I recently finished another book called “The Mind and The Moon”, by Daniel Bergner. This book was a beautiful memoir nestled in the sweet spot of a scientific tug of war on the effective treatment of mental illness. The author’s brother was hospitalized numerous times due to his diagnosis of Schizophrenia. Mr. Bergner shares the narrative of a family member who must grapple with supporting decisions for their loved one, and navigating the still-horrific system of mental health treatment as a whole. I found myself questioning some of the beliefs I had gleaned from my years in our intensive outpatient program. ‘ We have to work toward medicating the individual as close as possible to their first psychotic break to prevent loss of brain matter’ was along the lines of what I’ve heard over time, and embraced this line of thinking instead of questioning or evaluating my own opinion of forced treatment and long term side effects of antipsychotic medication. The book provides the reader with alternative perspectives on managing hallucinations and delusions through utilizing more patient centered encounters and group techniques which empower the individual to work toward their own idea of stability rather than ours.

Today, I went to the prison to visit an inmate I work with on occasion. His beliefs are centered in his faith, and he provides linear thoughts on his current position based on his veering away from his faith for periods of time. At times he reports feeling a presence or ‘spirit’ nearby. He identifies them as demons. 
I heard a podcast with regard to psychiatric assessments of individuals, and this topic in particular was discussed – would this be classified as a severe mental illness? Or would we, could we, say it is a manifestation of this client’s  cultural belief system? And furthermore, for the purpose of our sessions, does it really matter?
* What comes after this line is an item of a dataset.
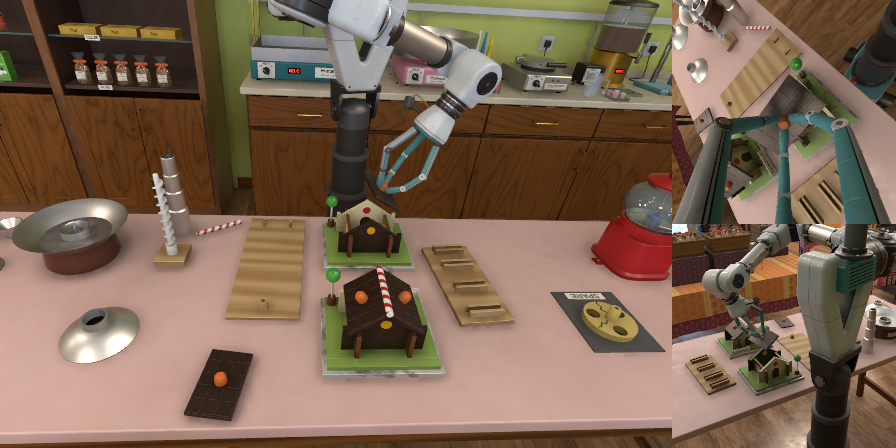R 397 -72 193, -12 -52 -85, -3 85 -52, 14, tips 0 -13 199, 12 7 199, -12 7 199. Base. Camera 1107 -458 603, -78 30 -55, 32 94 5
In other news, I’m trying to ramp up my mindfulness and observational skills so I can be in tune to the nuances and potential synchronicities that may be lying in wait for me. Friday I was driving and saw an individual pushing a wheelchair with a person in it. About 100 feet down the road there was another another individual pushing a wheelchair, but this time, it contains a dog. 

I saw a hawk hanging out in the median of a very busy intersection near target and pulled the car over so I could watch it walk around and then fly up to a pillar near the shopping center. I pull over for vultures, too.  I’ve started snapping photos of our single hummingbird showing up to the feeder each morning, and the monarch butterfly darting around the purple flowers out front. 

Last week was an odd week all around-I had a dream of finding an amazing kiddie pool at Wal Mart – the children hopped in and we imagined playing in it on a hot summer day.  In addition, a rabbit had found its way into the dream, and regaled in the imaginary summer fun. We went to another department, only to return and see someone else making off with our dream pool. What a gut punch it was to watch it go away with someone else.

The acupuncturist put dots in my ears to help my vagus nerve, she says. I hope they are working, but I can’t tell so far. She suggests we let my psoriasis ‘sleep’ for now while we work on balance in other areas. Why is it so easy for me to trust her? What is different about her approach than the providers I’ve tried in recent years? I wonder if it’s the concept of the meridians or my fascination with her being able to decide how to give me a tune up by looking at my tongue.